Opinion: House's “anti-HSR” budget provision could revive talks about CA HSR's (in)utility
Marc Joffe unpacks the recently approved budget from the House Appropriations Subcommittee on Transportation, which pulls the plug on federal funding to California's disastrous high-speed rail. While this won't automatically spell doom for CA HSR, Joffe believes it could “trigger a renewed debate” about the project, and what's more feasible and beneficial than a $120 bil Train to Nowhere. From the Cato Institute.
In March, California’s High‐Speed Rail Authority told the state legislature that existing funding sources were insufficient to finance the construction of the initial 171-mile operating segment linking Madera to Bakersfield. At the time, Authority management thought that it could obtain an additional $8 billion in federal grants, which it hoped would be enough to close the funding gap.
The new House budget appears to thwart that ambition, but there are multiple caveats. The Senate’s version of the budget almost certainly will not contain a similar prohibition of California High‐Speed Rail funding, and the House prohibition would then need to survive a conference committee negotiation. Further, the prohibition only applies to the FY 2024 budget. It would have to be renewed annually until California either abandons the high‐speed rail project or finds an alternative source of funding.
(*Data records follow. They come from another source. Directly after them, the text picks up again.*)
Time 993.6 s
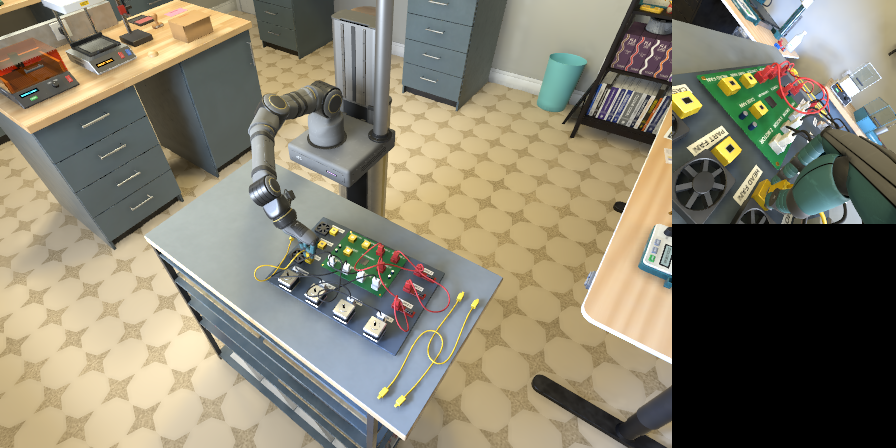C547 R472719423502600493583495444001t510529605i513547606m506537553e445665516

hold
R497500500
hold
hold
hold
So, inclusion of the anti‐HSR provision in the budget is unlikely to kill the project on its own, but perhaps it will trigger a renewed debate about high‐speed rail at the federal level. Such a conversation is essential because if the project continues along its current trajectory, its sponsors will ultimately require tens of billions of federal funding. And the California project is seen by advocates as the first part of a nationwide high‐speed rail network that would require hundreds of billions in federal funding. In 2021, Representative Seth Moulton (D-MA) introduced a bill that would have spent $205 billion of federal funds on a nationwide high‐speed network. Had that bill passed, the total cost would likely have multiplied amid cost overruns and operating losses.